The output from IBEX is a spreadsheet with three sheets. Shown here is a more complicated output with more regions of interest, and features selected than was run in this tutorial video. The first sheet contains the feature values for each region of interest placed in the data set.
For the gray level co-occurrence matrix and gray level run length matrix features, a value is output for each direction that the matrix is computed in, as well as an average matrix across all directions that is designated as 333. The fourth row states the feature category, and the fifth row states the header for that column, either designated the index, image, region of interest, MRN, or specific feature. The second sheet contains the data information.
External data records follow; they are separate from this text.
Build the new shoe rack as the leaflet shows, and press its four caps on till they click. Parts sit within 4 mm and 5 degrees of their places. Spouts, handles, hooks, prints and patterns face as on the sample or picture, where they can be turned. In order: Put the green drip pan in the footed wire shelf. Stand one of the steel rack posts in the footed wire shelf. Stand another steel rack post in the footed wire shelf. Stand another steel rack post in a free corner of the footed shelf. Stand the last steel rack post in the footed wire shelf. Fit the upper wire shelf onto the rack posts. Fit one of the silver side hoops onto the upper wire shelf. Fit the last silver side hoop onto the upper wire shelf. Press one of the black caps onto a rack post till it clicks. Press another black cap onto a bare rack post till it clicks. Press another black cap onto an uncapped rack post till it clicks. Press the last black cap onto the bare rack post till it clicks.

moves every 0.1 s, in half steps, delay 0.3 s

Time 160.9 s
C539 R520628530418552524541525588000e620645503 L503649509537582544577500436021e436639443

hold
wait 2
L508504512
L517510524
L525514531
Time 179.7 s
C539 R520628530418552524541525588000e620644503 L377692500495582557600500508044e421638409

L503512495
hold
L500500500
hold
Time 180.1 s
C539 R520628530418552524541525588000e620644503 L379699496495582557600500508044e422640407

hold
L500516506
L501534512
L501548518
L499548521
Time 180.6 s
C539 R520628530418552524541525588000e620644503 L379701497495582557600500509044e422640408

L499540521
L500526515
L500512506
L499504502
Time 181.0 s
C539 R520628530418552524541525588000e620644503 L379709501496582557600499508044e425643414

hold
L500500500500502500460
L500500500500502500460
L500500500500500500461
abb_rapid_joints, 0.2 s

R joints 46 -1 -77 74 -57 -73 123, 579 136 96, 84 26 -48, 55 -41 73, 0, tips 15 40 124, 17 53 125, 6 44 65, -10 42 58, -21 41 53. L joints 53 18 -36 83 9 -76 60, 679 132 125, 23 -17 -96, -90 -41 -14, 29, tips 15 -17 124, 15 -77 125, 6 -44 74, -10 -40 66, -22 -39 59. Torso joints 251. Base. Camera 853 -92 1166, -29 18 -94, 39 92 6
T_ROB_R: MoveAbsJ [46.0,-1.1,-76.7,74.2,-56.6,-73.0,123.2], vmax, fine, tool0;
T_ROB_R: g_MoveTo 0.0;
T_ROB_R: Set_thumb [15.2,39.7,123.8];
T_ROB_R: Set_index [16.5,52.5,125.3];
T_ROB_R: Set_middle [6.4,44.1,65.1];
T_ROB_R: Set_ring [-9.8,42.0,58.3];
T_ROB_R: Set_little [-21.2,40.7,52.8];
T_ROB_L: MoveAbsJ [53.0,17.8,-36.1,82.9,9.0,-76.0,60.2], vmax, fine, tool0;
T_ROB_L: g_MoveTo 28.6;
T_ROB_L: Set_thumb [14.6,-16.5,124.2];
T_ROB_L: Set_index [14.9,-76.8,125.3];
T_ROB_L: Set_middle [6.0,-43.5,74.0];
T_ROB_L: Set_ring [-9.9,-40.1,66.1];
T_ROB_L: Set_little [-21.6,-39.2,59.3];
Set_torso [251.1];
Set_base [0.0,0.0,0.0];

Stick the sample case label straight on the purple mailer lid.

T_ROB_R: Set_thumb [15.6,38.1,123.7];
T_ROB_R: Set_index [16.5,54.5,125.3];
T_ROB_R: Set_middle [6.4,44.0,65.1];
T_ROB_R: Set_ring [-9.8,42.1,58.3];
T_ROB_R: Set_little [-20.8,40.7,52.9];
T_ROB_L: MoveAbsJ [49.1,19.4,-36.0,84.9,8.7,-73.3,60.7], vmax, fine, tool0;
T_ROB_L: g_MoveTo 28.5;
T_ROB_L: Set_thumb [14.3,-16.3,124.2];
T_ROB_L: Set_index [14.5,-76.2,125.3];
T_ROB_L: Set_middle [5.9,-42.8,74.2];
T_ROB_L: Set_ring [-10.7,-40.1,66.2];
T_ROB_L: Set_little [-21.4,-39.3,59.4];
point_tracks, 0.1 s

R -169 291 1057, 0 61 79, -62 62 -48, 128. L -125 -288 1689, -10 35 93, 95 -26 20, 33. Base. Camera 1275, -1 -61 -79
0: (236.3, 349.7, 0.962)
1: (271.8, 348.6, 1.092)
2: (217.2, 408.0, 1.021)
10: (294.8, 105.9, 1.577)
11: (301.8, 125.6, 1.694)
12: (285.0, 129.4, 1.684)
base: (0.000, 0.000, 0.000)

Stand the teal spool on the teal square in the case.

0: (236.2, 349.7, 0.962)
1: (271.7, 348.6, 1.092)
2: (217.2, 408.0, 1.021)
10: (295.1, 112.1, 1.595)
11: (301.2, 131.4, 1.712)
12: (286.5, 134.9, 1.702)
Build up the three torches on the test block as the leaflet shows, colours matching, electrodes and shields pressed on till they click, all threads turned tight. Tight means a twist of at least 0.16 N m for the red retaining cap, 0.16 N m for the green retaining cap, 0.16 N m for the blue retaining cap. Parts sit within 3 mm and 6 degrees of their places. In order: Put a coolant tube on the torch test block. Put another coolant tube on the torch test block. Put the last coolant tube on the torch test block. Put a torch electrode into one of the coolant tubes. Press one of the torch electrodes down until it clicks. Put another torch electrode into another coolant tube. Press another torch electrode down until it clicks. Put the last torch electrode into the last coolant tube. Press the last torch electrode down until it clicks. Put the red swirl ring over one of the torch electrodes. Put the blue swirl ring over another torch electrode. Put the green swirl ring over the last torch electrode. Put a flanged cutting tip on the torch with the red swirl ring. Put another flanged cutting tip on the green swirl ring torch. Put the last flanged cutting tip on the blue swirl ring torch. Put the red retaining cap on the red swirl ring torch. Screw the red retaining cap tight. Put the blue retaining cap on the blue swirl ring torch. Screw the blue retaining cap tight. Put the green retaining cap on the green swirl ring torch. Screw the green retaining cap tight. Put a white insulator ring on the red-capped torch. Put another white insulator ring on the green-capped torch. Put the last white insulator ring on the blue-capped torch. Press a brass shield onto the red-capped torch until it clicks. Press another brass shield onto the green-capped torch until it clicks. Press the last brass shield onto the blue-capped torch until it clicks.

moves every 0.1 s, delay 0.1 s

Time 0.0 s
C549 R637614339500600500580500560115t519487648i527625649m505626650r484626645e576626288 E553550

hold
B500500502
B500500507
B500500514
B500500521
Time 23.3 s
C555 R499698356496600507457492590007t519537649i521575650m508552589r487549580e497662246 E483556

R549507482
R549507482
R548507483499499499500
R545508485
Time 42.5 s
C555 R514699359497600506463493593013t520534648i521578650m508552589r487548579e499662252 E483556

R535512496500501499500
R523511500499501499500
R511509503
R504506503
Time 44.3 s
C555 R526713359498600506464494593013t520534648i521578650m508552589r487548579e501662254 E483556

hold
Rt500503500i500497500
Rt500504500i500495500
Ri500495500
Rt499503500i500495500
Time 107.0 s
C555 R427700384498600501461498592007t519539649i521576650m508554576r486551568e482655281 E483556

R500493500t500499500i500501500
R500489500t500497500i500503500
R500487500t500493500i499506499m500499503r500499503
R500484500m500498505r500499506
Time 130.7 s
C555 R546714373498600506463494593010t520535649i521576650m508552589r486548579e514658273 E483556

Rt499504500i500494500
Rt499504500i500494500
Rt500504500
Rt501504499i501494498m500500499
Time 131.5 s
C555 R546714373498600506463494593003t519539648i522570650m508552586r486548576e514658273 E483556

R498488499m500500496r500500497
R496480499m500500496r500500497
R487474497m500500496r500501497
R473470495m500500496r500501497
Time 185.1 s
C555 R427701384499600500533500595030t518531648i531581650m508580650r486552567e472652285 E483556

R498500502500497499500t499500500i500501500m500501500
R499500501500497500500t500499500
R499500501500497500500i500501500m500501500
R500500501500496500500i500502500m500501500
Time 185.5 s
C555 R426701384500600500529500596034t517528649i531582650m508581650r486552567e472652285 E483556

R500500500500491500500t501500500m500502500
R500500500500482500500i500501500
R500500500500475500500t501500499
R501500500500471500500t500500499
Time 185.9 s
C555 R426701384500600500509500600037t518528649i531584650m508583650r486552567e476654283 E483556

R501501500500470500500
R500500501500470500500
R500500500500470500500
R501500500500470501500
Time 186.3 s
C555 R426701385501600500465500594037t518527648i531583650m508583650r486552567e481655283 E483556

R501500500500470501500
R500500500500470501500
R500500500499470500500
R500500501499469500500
This is information about the image that the region of interest was obtained from, such as the X, Y and Z voxyl dimensions. The third sheet contains the feature information. The features are separated by their category.
The parameters for the feature category are listed in the second column. All the selected features for that category are listed in the third column. The fifth column shows the preprocessing that was applied to the features, and the sixth column shows the parameters for the preprocessing.
Once mastered, this tool can be used to efficiently extract the texture data from medical images. It's important to remember to carefully review all data, including making sure the preprocessing and other feature settings are important. For example, use the IBEX review tool to carefully review the post-process images.
After its development, this technique paved the way for researchers in the field of radiomics to explore the use of images to stratify patients for outcomes like local regional control and cancer patients. After watching this video, you should have a good understanding of how to use IBEX to extract image features from medical images. You can then put those image features into statistical or machine learning approaches to learn something about tumor phenotype.